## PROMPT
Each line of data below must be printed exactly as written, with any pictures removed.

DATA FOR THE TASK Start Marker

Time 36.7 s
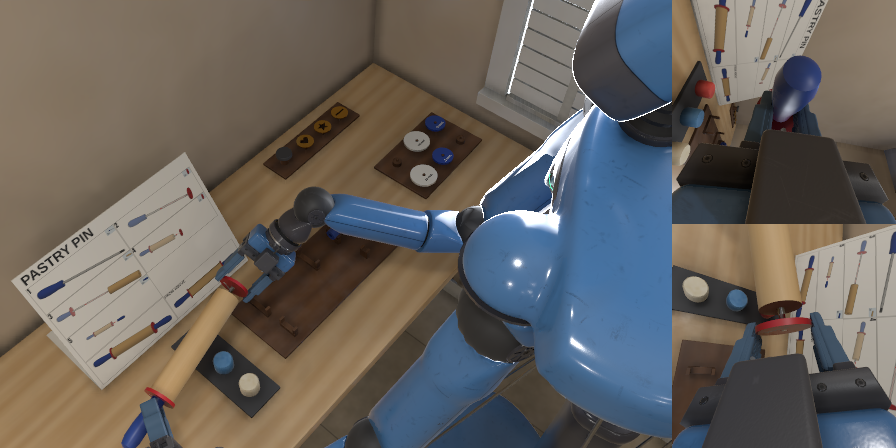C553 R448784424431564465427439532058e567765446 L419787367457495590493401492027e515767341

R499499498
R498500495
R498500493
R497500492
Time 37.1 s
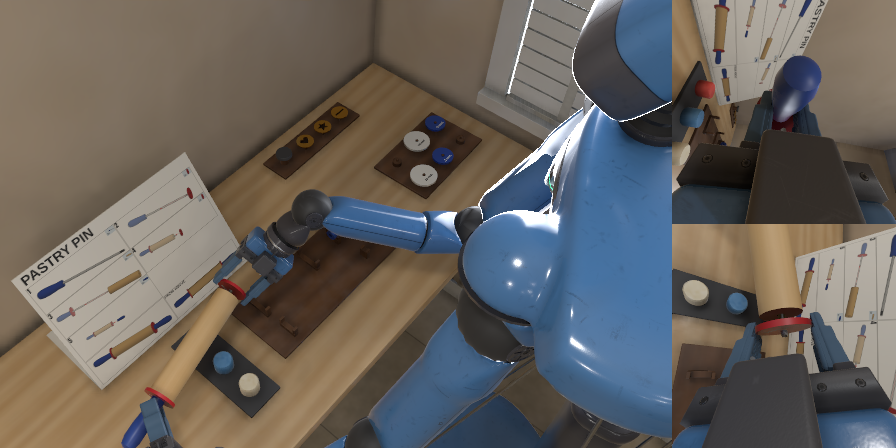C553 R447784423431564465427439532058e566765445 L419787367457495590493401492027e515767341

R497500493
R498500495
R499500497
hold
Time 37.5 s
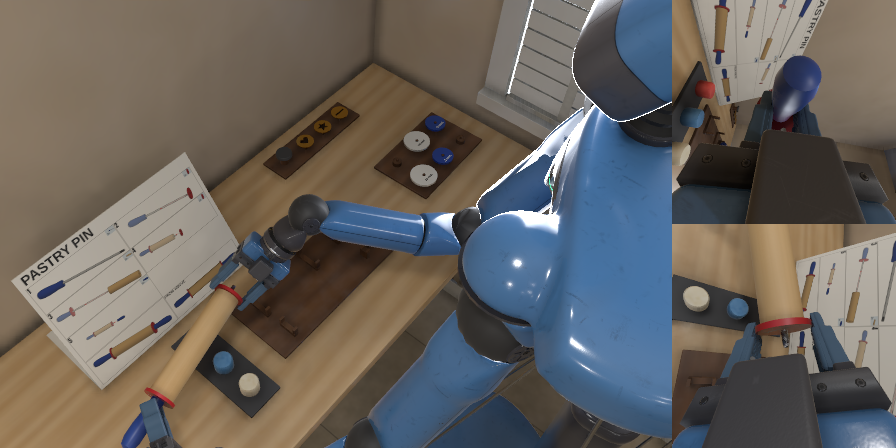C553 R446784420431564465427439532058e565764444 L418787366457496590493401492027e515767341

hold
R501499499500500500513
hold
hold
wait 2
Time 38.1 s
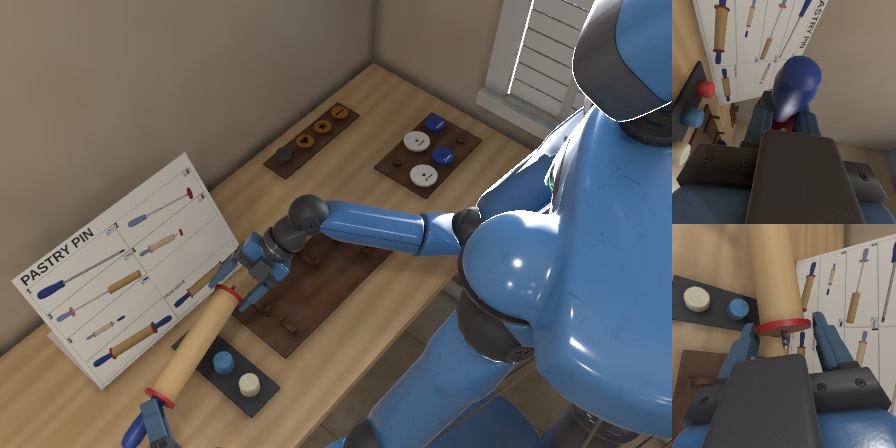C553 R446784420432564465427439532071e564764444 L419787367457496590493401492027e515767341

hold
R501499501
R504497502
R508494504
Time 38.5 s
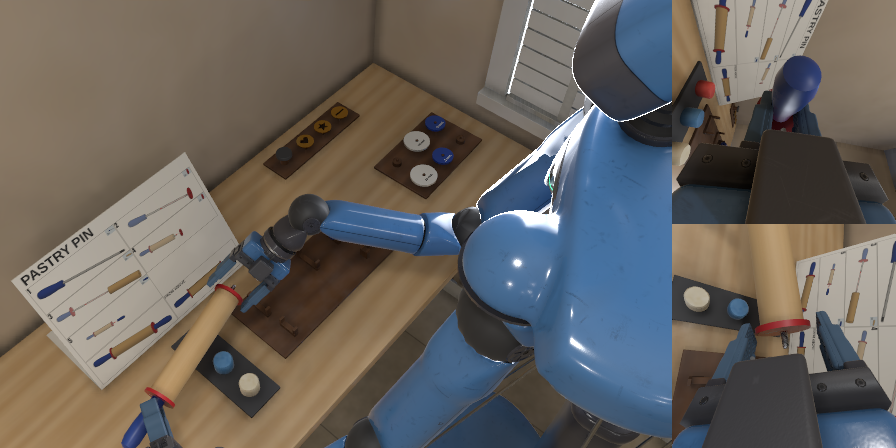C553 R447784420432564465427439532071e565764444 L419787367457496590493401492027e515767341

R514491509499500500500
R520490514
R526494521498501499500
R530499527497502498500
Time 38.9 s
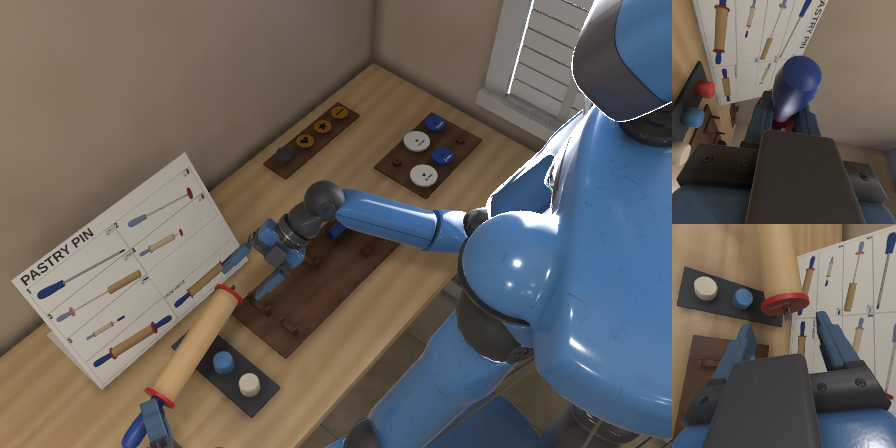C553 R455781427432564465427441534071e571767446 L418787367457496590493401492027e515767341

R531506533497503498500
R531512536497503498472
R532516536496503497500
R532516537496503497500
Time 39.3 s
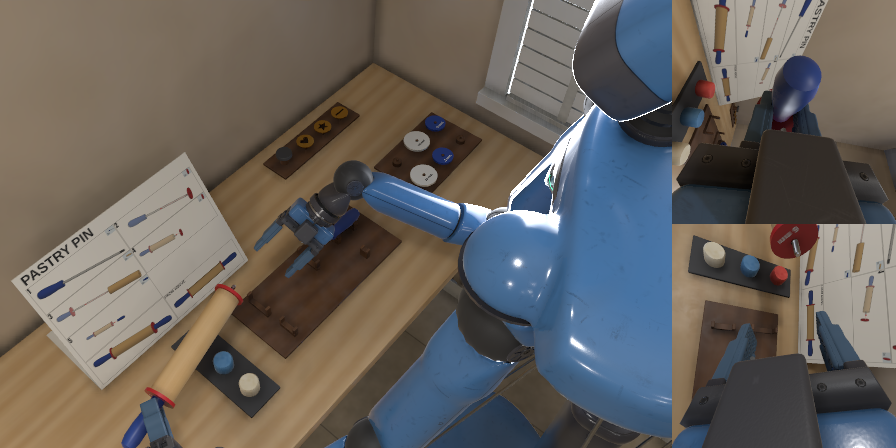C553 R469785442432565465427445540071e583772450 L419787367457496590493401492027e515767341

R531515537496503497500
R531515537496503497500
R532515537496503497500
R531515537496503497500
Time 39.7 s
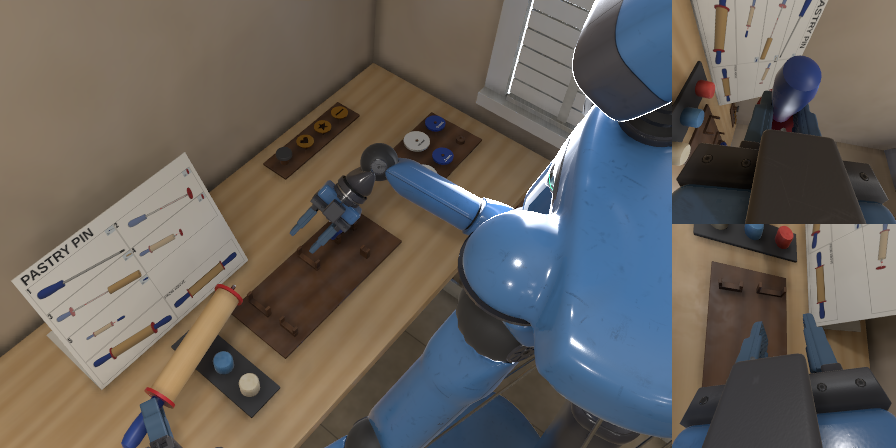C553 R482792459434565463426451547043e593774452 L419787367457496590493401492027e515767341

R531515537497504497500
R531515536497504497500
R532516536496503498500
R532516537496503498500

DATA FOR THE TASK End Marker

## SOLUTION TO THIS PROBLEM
Time 36.7 s
C553 R448784424431564465427439532058e567765446 L419787367457495590493401492027e515767341

R499499498
R498500495
R498500493
R497500492
Time 37.1 s
C553 R447784423431564465427439532058e566765445 L419787367457495590493401492027e515767341

R497500493
R498500495
R499500497
hold
Time 37.5 s
C553 R446784420431564465427439532058e565764444 L418787366457496590493401492027e515767341

hold
R501499499500500500513
hold
hold
wait 2
Time 38.1 s
C553 R446784420432564465427439532071e564764444 L419787367457496590493401492027e515767341

hold
R501499501
R504497502
R508494504
Time 38.5 s
C553 R447784420432564465427439532071e565764444 L419787367457496590493401492027e515767341

R514491509499500500500
R520490514
R526494521498501499500
R530499527497502498500
Time 38.9 s
C553 R455781427432564465427441534071e571767446 L418787367457496590493401492027e515767341

R531506533497503498500
R531512536497503498472
R532516536496503497500
R532516537496503497500
Time 39.3 s
C553 R469785442432565465427445540071e583772450 L419787367457496590493401492027e515767341

R531515537496503497500
R531515537496503497500
R532515537496503497500
R531515537496503497500
Time 39.7 s
C553 R482792459434565463426451547043e593774452 L419787367457496590493401492027e515767341

R531515537497504497500
R531515536497504497500
R532516536496503498500
R532516537496503498500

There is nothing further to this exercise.